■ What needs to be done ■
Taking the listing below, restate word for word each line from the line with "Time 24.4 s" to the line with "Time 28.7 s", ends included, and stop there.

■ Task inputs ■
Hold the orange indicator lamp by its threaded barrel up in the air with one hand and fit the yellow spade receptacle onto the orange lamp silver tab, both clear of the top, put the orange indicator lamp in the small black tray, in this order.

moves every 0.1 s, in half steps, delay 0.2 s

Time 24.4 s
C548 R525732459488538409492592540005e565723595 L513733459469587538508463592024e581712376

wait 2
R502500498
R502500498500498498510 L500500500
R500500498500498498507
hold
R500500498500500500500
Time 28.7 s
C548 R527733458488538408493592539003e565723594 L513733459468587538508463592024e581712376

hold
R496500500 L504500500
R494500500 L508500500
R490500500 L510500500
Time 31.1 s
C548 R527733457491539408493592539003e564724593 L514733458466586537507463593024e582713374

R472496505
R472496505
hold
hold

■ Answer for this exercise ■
Time 24.4 s
C548 R525732459488538409492592540005e565723595 L513733459469587538508463592024e581712376

wait 2
R502500498
R502500498500498498510 L500500500
R500500498500498498507
hold
R500500498500500500500
Time 28.7 s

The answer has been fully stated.